Welland se las arregló para dar la impresión de que todo quedaba aclarado. Cualquier persona que tuviera más dudas debía de poseer una inteligencia inferior.

– De todos modos… -insistió Hankin, pese a sentirse tremendamente avergonzado-. No comprendo por qué, habiendo llegado ya a tanto, se han tomado tantas molestias para encontrar una voz. -Miró con irritación al pelirrojo y añadió-: Sobre todo teniendo en cuenta que ya disponen de esa voz… Supongo que la grabación que fui lo bastante necio para efectuar durante la Gran Búsqueda bastaría aunque me hubiera quedado mudo en aquel momento.

– ¡Hum! -Welland unió las puntas de los dedos y se recostó en su silla-. Temo que nos llevará algunos minutos aclarar ese punto. Lo que sucedió fue lo siguiente: muy al principio de la historia del servicio público prestado por Sueño Profundo, descubrimos que ciertos programas, en apariencia excelentes, obtenían resultados nulos. Atribuimos tal fallo a la presentación del material, no a su esencia. Nos servíamos de cualquier persona para efectuar las grabaciones, aunque sobre todo de actores y actrices sin empleo y con experiencia en declamación. Algunas de las voces seleccionadas llegaron a provocar reacciones de hostilidad subliminal en las clientes, con la consiguiente resistencia a la palabra hablada. Por tal razón, formamos un equipo bajo la dirección de Ted, Ted Mannion, aquí presente, para que se encargase de desarrollar una voz óptima. Y lo consiguieron. ¡Maravillosa! De hecho, nuestro programa estándar más reciente ya la utiliza.
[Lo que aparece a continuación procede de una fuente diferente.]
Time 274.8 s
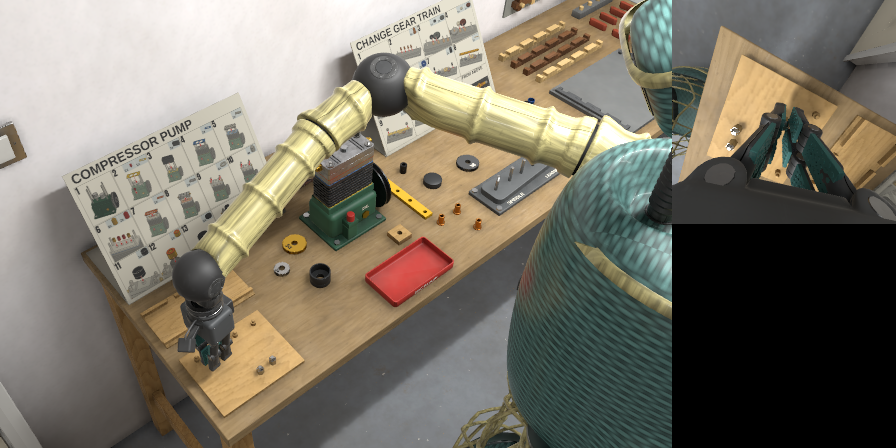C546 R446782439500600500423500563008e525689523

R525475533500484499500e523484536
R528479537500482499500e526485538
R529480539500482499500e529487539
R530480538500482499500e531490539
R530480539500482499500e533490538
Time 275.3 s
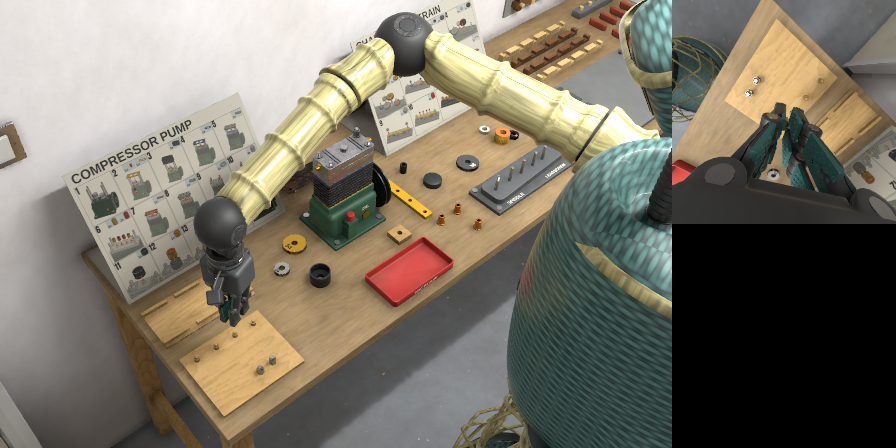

– ¿U… una voz artificial? -logró preguntar Hankin.

– Claro, ¿por qué no? Disponíamos ya de toscos voders hace casi medio siglo. Simplemente, nosotros teníamos más incentivos que otros investigadores para perfeccionar el dispositivo. ¡Ah! Y cuando digo «una» voz óptima, incluyo también la destinada a los hombres. Una voz de mujer, claro está, aunque en este caso todavía lo estamos discutiendo, como ya habrá oído. Supongo, señor Hankin, que ahora querrá saber dónde encaja usted. Bien, la respuesta es muy simple. Necesitábamos contar con una base mucho más amplia de clientela (un término elegante que significa mucho más dinero) para compensar el paso de nuestros programas estándar al método de la voz artificial. Un método muy caro… Y así, se me ocurrió la idea de una búsqueda a nivel nacional del hombre y la mujer con la voz óptima. Usted resultó el elegido. Cuando analizamos su breve grabación, y pese a su evidente nerviosismo, encontramos un tipo increíblemente próximo al ideal. De hecho, de haber sido usted un actor experimentado, o alguien acostumbrado a hablar en público, incluso hubiéramos pensado en usar su voz en la realidad, lo mismo que de manera oficial.